Emotional processing #autism
October 22, 2016 § Leave a comment
Selfie with my Arts Council Funded work for Through An Artist’s Eye.
This post is about one insight into autistic processing from a very personal perspective.
I’m beginning to learn a little more about my own emotional palette, and perhaps why my responses may not be quite so ‘in-tune’ with non-autistic people’s. This is one of the mismatches in experience, which can make a person feel remote from ‘the crowd’ or ‘outside the norm’.
Recently I’ve been showing some publicly funded work and rolling out a series of events relating to it. In all cases the work has been extremely well received and “public engagement” has been high. This is arts funders speak for people really getting and liking what you’ve put out there.
I should be happy and at the very least relieved. But I’m neither. Partly because it’s been hard to generate a wider buzz off all this good feeling about the work. My last blog post is about my sadness about not reaching more people. This is frustrating even though it’s completely understandable. Competing demands in an overwhelming world make dissemination of new material a real challenge.
But also (and probably mainly) I can’t feel great because I’m exhausted. More than this I’m numb. Behind the scenes I think I’m probably just processing but I feel empty – emptied out.
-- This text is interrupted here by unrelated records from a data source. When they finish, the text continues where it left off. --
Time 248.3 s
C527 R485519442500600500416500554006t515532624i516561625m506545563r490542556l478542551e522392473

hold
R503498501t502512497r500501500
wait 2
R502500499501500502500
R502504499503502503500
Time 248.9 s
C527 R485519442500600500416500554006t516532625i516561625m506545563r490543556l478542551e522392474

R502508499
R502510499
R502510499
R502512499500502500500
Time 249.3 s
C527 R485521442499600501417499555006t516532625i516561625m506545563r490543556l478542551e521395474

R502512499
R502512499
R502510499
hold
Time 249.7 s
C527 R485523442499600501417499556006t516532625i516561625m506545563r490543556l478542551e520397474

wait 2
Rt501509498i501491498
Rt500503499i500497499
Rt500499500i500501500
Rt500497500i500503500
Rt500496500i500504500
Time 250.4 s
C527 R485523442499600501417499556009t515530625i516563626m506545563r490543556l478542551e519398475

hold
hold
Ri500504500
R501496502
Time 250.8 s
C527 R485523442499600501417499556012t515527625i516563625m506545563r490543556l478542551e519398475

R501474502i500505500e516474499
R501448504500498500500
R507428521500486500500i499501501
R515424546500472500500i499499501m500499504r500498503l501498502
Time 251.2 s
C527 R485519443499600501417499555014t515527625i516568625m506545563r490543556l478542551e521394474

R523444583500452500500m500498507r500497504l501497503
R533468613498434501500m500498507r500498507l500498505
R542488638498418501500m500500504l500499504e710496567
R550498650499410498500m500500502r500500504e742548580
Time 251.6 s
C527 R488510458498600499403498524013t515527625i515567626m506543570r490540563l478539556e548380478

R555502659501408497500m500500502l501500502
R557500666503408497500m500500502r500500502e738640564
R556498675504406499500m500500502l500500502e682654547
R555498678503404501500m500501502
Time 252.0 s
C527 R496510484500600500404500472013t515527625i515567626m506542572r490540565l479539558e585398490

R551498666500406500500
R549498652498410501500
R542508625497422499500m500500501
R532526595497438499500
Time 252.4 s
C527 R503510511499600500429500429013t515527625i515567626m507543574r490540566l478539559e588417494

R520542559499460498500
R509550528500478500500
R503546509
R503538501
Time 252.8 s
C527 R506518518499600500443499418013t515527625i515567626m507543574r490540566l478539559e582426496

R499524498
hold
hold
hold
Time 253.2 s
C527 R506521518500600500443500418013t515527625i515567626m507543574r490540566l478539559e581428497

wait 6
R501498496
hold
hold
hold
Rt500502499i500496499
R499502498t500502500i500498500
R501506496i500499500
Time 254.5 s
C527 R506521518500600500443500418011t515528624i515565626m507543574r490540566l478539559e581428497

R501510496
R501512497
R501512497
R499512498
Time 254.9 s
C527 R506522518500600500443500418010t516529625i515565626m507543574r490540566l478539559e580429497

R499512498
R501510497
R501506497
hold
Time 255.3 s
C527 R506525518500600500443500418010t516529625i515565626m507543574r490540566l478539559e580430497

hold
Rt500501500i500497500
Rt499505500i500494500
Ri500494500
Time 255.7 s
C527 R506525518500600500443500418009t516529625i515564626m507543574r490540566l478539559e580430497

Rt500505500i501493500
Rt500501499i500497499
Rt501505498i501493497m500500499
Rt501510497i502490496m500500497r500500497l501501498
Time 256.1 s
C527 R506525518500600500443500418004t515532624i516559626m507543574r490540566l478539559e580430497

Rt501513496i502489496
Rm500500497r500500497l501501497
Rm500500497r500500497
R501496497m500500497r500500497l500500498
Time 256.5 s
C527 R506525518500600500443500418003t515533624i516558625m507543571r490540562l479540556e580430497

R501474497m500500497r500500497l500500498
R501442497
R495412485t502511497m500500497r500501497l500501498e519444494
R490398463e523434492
Like a sudden glimpse of yourself in a mirror, yesterday I caught a flash of insight as to why this might be more so in an autistic person. The sheer physical effort of managing the extreme demands on mental and physical resources is what gets in the way. Working on the principle that we have to work double – due to our sensory and processing challenges – just to keep up with neurotypicals, imagine working four or five times as hard when you have an extra heavy workload.
It is also the case that when we give our focus to a project we’re likely to give over and above the norm. Due to an unusual ability to focus on one thing at a time we probably go deeper often.
Although feeling happy is natural, accessing or even processing emotions demand resources, which in the moment we might not have because we’re all done.
There may be an understandable delay, by which time the moment has gone. Emotion disconnected from source is hard enough to access, let alone decode and then express to others. The joy might never arrive or be conveyed. A vital component of positive feedback lost.
It’s distressing or a least puzzling when you know you ‘should be’ feeling something but you’re not.
I wonder if this is why neurotypical observers have interpreted autistic people as being characterised by ‘flat affect’. No – we’re probably just keeping it together in the moment. No – we’re having to work hard most times, that’s all. And then we’re probably having to deal with the aftermath of dealing with…
This goes further in explaining the so called differences in “autistic motivation” which may be partly to do with perspectives on the world. But I begin to realise there’s much more to it than that. A thing has to be truly worth doing to expend such vast resources on – there have to be significant gains when exhaustion is the end point AND you won’t necessarily feel the joy of feedback in the moment.
I wonder too if the delay in and sometimes disconnect with our emotions is why we need to replay events (almost on a loop at times) until we get there – if we’re lucky.
Right now all I can do is trust that joy, or it’s good friend relief may be round the corner.